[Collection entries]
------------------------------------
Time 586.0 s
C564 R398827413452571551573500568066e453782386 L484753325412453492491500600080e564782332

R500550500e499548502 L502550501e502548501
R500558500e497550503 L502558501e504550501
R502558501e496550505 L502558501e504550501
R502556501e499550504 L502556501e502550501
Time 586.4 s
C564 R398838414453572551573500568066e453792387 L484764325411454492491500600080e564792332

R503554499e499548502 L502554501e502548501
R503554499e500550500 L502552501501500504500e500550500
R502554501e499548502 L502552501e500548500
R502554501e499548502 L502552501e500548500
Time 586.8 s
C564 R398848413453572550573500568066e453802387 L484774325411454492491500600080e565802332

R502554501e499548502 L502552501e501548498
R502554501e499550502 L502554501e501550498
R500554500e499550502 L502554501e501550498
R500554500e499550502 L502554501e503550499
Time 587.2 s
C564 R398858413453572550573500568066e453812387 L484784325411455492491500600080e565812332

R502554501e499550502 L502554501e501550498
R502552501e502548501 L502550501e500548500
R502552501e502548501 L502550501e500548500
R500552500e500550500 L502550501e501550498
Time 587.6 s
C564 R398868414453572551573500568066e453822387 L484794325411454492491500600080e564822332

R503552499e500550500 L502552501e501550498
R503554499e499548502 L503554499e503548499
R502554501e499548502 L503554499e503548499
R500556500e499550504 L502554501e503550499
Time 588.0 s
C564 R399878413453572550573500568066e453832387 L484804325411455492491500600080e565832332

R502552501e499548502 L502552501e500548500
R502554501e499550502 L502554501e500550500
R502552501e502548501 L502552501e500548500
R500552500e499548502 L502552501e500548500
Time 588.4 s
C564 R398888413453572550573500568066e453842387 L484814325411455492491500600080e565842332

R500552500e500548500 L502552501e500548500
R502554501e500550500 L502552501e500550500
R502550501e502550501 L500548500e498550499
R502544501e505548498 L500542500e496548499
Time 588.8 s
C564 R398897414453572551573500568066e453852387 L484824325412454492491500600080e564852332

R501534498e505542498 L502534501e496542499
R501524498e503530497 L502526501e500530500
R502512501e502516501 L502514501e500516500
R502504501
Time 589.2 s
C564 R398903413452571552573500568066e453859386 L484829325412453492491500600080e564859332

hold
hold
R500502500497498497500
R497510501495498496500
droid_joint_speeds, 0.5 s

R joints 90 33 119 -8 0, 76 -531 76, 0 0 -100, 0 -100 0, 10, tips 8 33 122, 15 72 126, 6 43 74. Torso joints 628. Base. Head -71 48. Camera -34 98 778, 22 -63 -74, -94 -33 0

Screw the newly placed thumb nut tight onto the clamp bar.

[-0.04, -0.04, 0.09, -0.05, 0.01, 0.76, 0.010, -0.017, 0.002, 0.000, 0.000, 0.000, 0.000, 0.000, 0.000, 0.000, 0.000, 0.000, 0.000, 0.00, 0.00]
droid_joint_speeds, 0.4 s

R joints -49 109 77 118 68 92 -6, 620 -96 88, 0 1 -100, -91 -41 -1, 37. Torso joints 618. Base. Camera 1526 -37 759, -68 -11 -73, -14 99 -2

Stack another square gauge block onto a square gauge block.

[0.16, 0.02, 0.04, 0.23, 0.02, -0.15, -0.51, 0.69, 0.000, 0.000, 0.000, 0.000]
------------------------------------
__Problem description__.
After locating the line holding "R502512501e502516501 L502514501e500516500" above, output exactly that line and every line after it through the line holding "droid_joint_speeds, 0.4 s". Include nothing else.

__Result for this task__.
R502512501e502516501 L502514501e500516500
R502504501
Time 589.2 s
C564 R398903413452571552573500568066e453859386 L484829325412453492491500600080e564859332

hold
hold
R500502500497498497500
R497510501495498496500
droid_joint_speeds, 0.5 s

R joints 90 33 119 -8 0, 76 -531 76, 0 0 -100, 0 -100 0, 10, tips 8 33 122, 15 72 126, 6 43 74. Torso joints 628. Base. Head -71 48. Camera -34 98 778, 22 -63 -74, -94 -33 0

Screw the newly placed thumb nut tight onto the clamp bar.

[-0.04, -0.04, 0.09, -0.05, 0.01, 0.76, 0.010, -0.017, 0.002, 0.000, 0.000, 0.000, 0.000, 0.000, 0.000, 0.000, 0.000, 0.000, 0.000, 0.00, 0.00]
droid_joint_speeds, 0.4 s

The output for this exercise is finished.